Bacon developed protocols that led to the identification of ergot alkaloids from tall fescue, and these protocols are still used worldwide to assess endophytic infections and the potential for animal toxicity. In addition to his major impact on the study of forage mycotoxins and diseases, Bacon’s group also elucidated major positive roles of the endophytes, including enhanced drought tolerance, increased rooting, and greater persistence. These studies provided the foundation for Bacon’s lifelong thesis that endophytic fungi are extremely important in plants. His work has also had major practical benefits, such as influencing the creation of the first patented, endophyte-enhanced (yet livestock-friendly) cultivars of turf and forage tall fescue.
Bacon’s research is generally concerned with the action and interactions of microorganisms, plants, and animals in agricultural systems. In addition to fescue toxicosis and the Balansieae, Bacon and coworkers have researched many other aspects of plant-endophytic fungi and bacteria. Among the objects of his attention is Fusarium verticillioides (synonym F. moniliforme), a fungus that infects corn plants and produces fumonisin, a mycotoxin of major concern for food safety and livestock health. Bacon extended the concept of endophytism to include the symptomless F. verticillioides–corn association and established that this fungus produces its toxins shortly after infecting the plant seedling. He recently discovered a bacterial endophyte, Bacillus mojavensis, which by competitive exclusion can protect corn from such undesirable fungal endophytes, reducing the accumulation of mycotoxins and, thus, the potential for human and livestock poisoning. This bacterium has been patented by ARS.

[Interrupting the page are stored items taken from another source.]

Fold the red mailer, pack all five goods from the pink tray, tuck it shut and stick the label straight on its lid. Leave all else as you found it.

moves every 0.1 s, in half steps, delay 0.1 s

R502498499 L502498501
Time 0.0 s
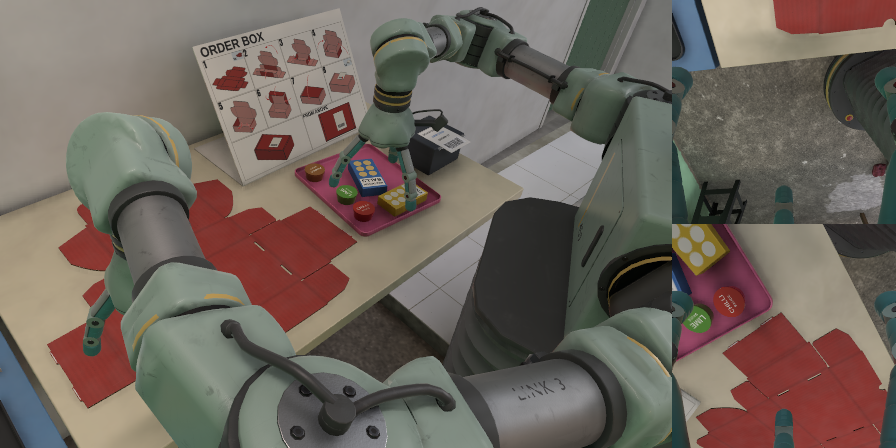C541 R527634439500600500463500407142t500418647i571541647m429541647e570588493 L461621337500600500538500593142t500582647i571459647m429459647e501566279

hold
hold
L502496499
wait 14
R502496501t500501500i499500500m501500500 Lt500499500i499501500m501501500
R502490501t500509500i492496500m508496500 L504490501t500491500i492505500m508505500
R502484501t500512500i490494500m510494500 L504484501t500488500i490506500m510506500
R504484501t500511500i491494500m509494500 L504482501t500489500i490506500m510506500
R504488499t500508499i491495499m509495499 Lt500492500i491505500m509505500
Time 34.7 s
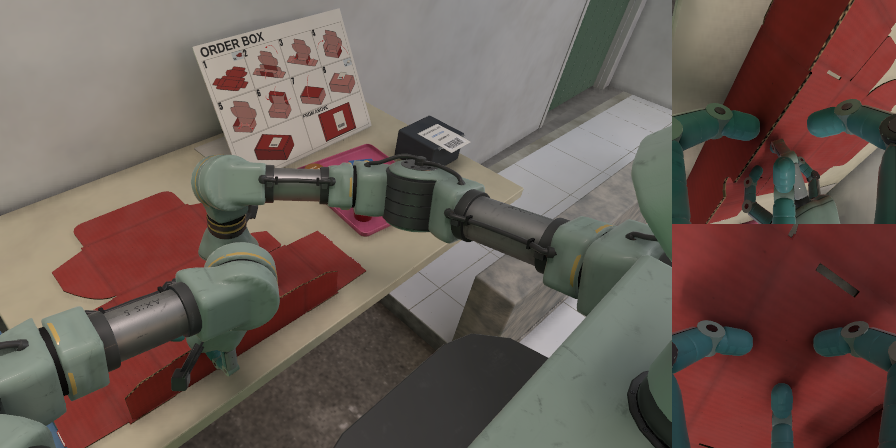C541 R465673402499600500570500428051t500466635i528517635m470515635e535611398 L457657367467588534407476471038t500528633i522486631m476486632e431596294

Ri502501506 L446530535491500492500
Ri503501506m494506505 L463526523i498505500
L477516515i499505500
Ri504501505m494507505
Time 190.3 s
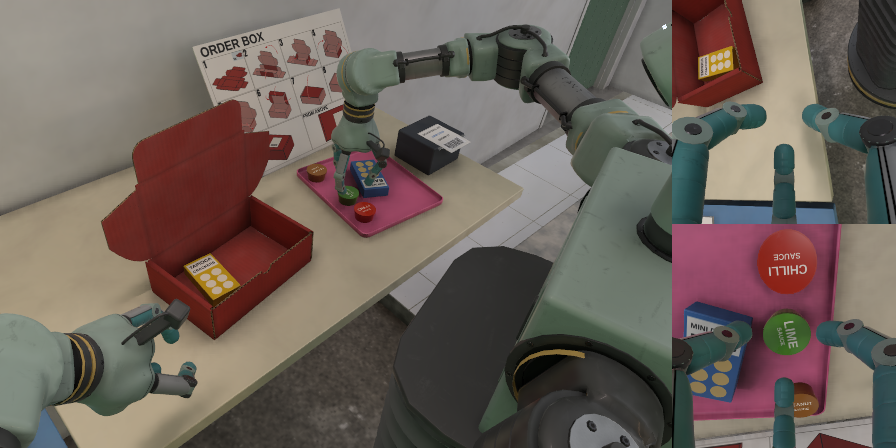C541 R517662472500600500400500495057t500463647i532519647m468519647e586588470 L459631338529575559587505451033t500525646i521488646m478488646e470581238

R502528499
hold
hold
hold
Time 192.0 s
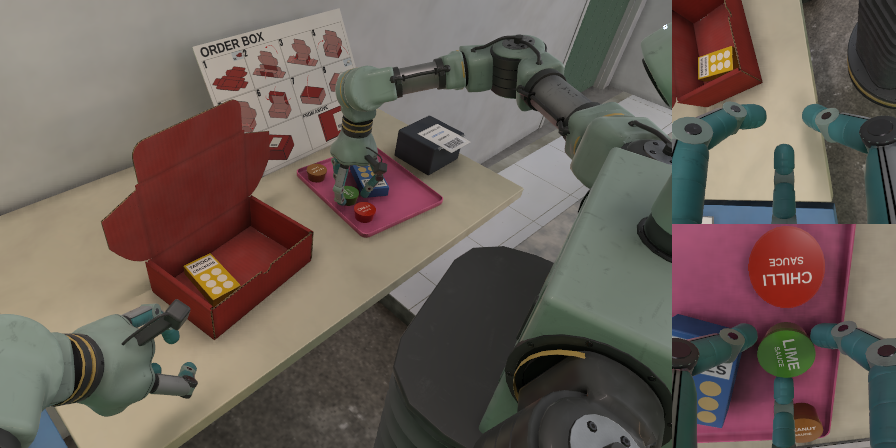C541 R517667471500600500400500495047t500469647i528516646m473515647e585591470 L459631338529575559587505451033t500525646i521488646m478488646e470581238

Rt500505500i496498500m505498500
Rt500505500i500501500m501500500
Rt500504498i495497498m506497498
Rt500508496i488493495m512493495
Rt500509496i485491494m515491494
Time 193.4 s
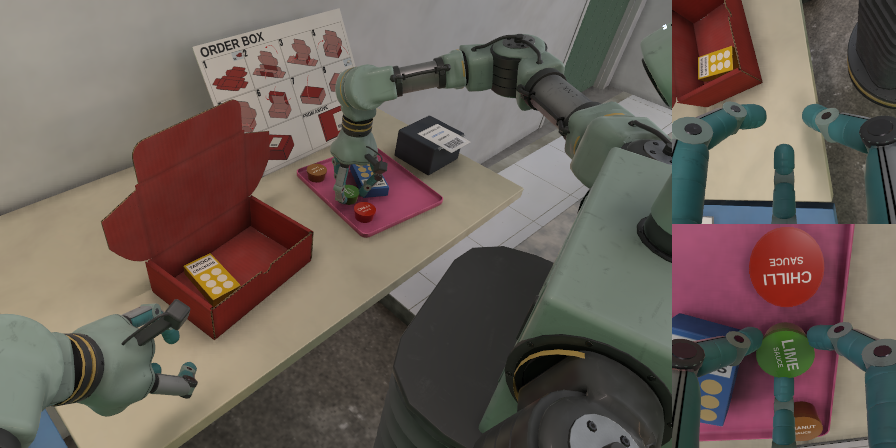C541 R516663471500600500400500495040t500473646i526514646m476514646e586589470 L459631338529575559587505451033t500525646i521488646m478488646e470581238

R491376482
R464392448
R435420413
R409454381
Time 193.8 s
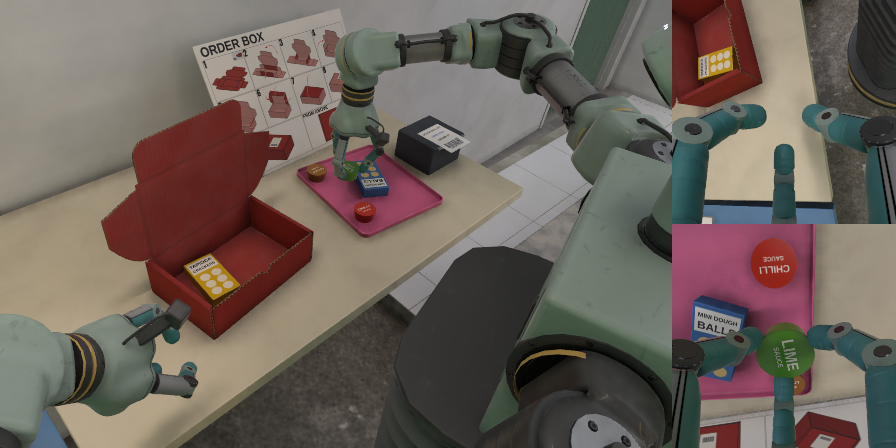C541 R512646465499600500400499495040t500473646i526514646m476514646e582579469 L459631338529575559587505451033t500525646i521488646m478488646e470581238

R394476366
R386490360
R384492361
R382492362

Bacon has a history of providing service in the area of plant pathology. His expertise with fungal endophytes has led to his participation in national and international consulting and advising teams. He has served several terms as a panelist for the CSREES Biology of Plant–Microbe Interactions Program, has been a member of the Editorial Board of the Journal of Food Protection, and has served two terms on the Editorial Board of the Journal of Applied and Environmental Microbiology. He is a former member of the International Society of Plant Pathology Committee on Fusarium taxonomy. Bacon is an organizer, past chair, and member of the APS Standing Committee on Minorities and Cultural Diversity and the APS Mycotoxin Committee. His outreach activities include mentoring students from minority universities and serving on 1890 Capacity Building grants in plant pathology and mycology. He is a founding member and first treasurer of the International Symbiosis Society. Bacon has mentored several postdoctoral scientists and, as an adjunct professor in the Department of Plant Pathology at the University of Georgia, mentored seven graduate students as their major professor and coadvised ten others.
In recognition of his achievements, Bacon was part of a team who was awarded the USDA Superior Service Award in 1984 for “creative research contributions in finding a cause of fescue grass toxicity and incorporating those findings in a new variety of fescue having great agronomic importance.” In 2000, he was awarded the Distinguished Scientist of the Year Award by ARS in recognition of his lifetime efforts and achievements in establishing endophytic microorganisms as basic and applied tools for agricultural research. A fungal grass endophyte, Epichloe baconii, was named in recognition of his many contributions to the field of fungal endophytes.